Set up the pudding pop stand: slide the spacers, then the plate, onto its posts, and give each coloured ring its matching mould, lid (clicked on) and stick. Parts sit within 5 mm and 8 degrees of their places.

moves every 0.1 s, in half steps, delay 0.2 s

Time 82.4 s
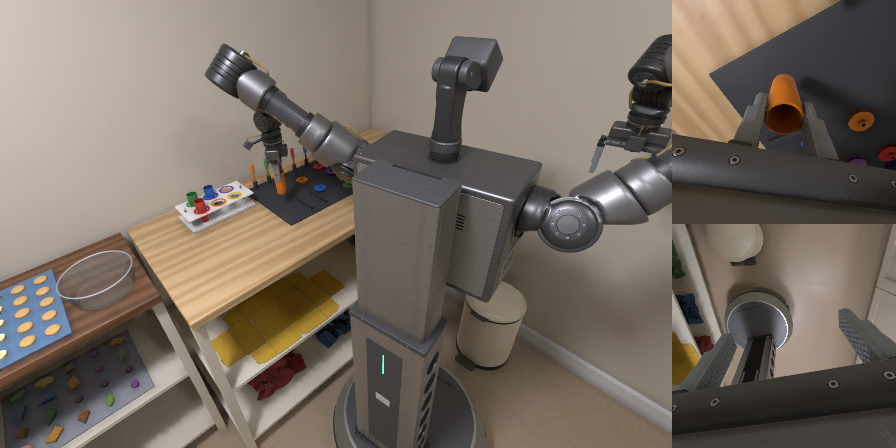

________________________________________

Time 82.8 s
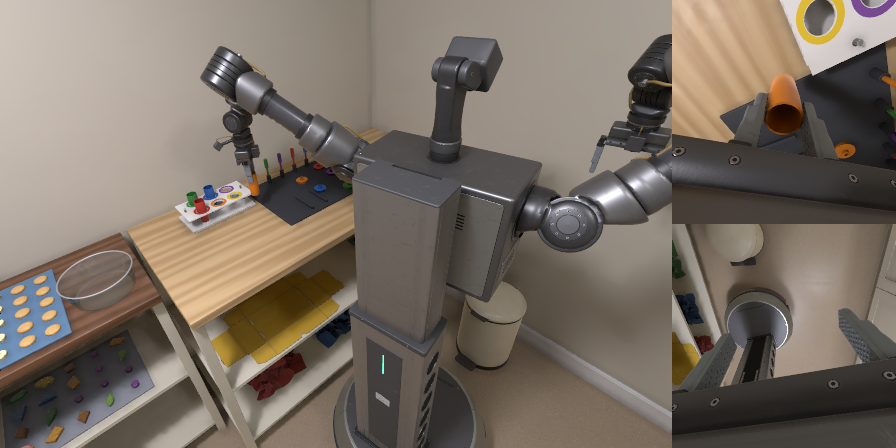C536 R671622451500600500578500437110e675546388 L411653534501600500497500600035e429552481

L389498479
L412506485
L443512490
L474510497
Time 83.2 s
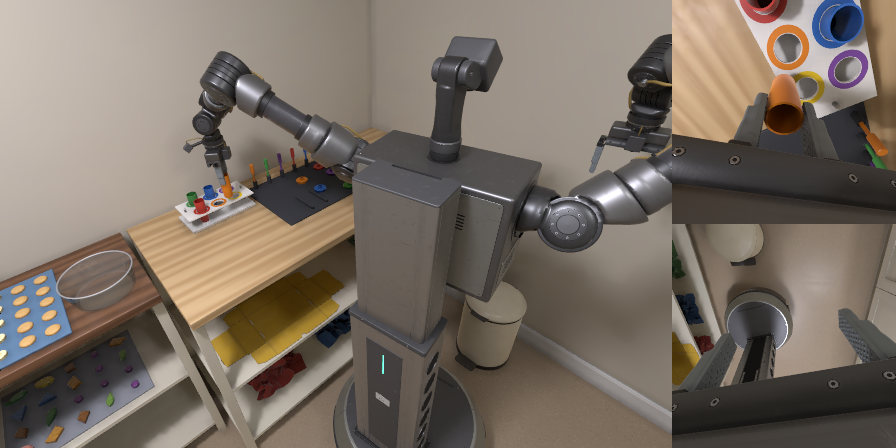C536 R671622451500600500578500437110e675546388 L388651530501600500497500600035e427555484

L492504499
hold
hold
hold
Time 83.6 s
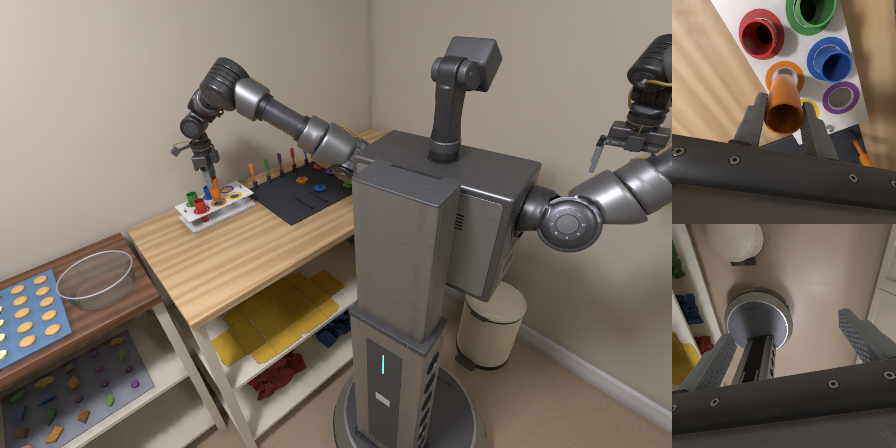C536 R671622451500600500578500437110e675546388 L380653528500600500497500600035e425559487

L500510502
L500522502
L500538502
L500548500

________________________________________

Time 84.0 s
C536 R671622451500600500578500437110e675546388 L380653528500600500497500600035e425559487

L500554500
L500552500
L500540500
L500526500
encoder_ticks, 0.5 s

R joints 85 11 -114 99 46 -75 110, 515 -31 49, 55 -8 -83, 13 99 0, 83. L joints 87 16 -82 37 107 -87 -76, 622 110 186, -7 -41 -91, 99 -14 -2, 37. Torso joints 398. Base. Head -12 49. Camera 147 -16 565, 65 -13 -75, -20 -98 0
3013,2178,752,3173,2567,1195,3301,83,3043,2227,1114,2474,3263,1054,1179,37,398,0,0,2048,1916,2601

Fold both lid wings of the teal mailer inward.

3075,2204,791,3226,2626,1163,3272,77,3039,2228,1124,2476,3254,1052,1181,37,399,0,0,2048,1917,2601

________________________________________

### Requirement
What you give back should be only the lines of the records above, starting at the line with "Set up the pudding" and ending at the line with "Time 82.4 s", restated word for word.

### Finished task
Set up the pudding pop stand: slide the spacers, then the plate, onto its posts, and give each coloured ring its matching mould, lid (clicked on) and stick. Parts sit within 5 mm and 8 degrees of their places.

moves every 0.1 s, in half steps, delay 0.2 s

Time 82.4 s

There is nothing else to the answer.